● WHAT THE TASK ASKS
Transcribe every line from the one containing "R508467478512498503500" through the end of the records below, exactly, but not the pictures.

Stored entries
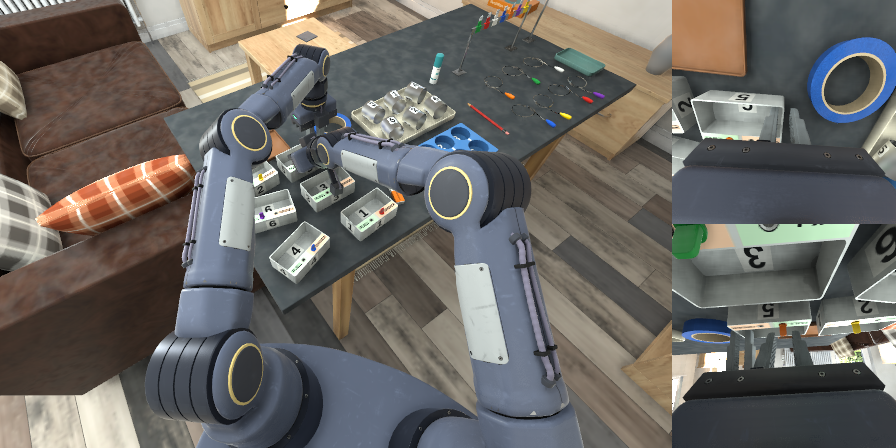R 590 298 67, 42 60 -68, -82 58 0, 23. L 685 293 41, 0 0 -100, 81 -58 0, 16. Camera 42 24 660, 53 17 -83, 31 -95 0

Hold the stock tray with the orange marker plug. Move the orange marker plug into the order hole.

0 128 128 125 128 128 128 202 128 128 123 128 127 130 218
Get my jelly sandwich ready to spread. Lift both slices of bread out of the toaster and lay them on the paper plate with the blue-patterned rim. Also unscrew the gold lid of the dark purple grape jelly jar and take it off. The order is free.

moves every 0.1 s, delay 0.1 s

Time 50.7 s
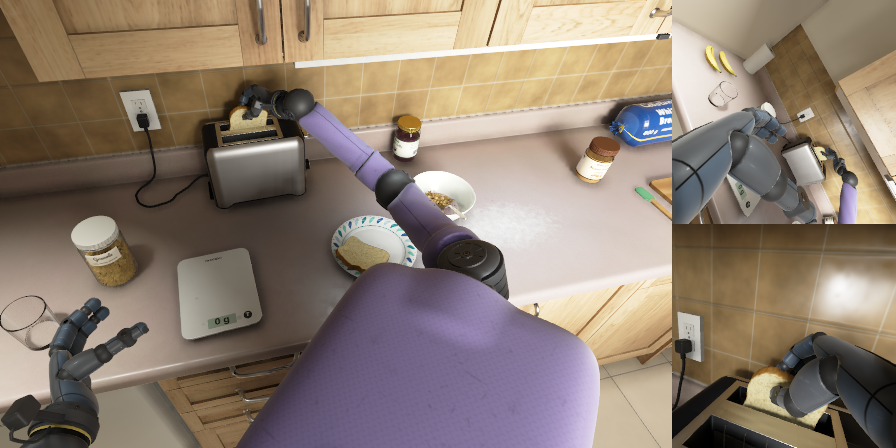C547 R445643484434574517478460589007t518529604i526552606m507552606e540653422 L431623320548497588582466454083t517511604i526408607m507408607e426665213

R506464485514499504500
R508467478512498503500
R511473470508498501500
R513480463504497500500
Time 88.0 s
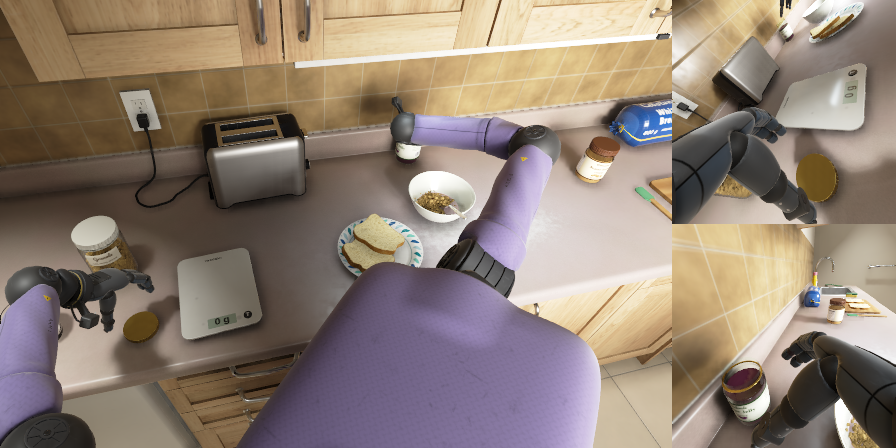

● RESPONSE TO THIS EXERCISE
R508467478512498503500
R511473470508498501500
R513480463504497500500
Time 88.0 s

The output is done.